Oui, tant que vous n'avez pas reçu la notification de suspension. Mais si le contrôle a été fait sur place, le permis peut être retenu immédiatement. Dans ce cas, vous avez 10 jours pour contester la rétention.
2. Que se passe-t-il si je paie l'amende ?
Le paiement vaut reconnaissance de l'infraction. Vous ne pourrez plus contester l'amende, mais vous pouvez encore contester le retrait de points (délai d'un an).
3. Combien de temps dure une suspension pour grand excès de vitesse ?
De 3 mois à 3 ans selon les circonstances.

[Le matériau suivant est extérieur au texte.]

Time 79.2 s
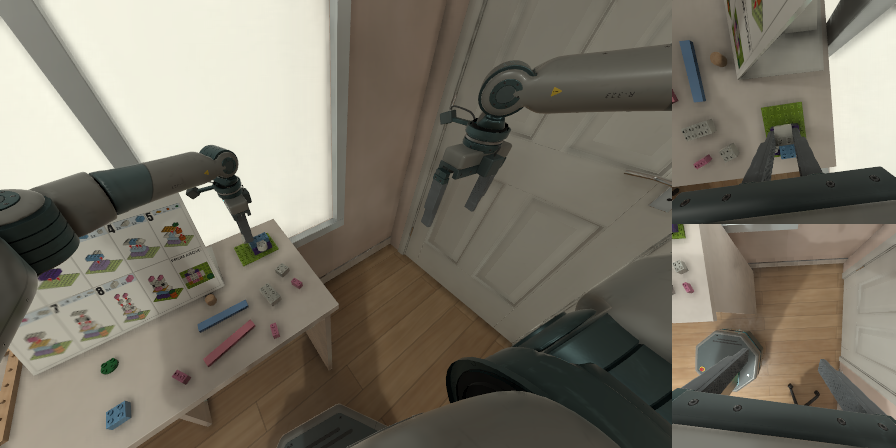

En cas de récidive, jusqu'à 5 ans. La durée est fixée par le préfet.
4. Puis-je obtenir un permis blanc ?
Oui, si vous justifiez d'un motif professionnel impérieux (emploi, formation). La demande doit être faite au préfet dans les 15 jours suivant la suspension.
5. Que faire si je n'ai pas reçu la lettre 48SI ?
Contestez le retrait de points en prouvant l'absence de notification. Votre avocat peut demander l'annulation du retrait.
6. Un radar mobile est-il toujours fiable ?
Non. Les radars mobiles doivent être homologués et vérifiés régulièrement. Un défaut d'homologation ou une vérification périmée rend le constat nul.
7. Puis-je contester une suspension préfectorale après 45 jours ?
Non, sauf si vous prouvez que la notification était irrégulière (ex : lettre recommandée non reçue). Dans ce cas, le délai court à partir de la réception effective.
8. Combien coûte une consultation avec un avocat spécialisé ?
Les honoraires varient, mais une première analyse de dossier est souvent proposée à prix fixe (entre 150 et 300 €). Certains avocats offrent une consultation gratuite sous 24h.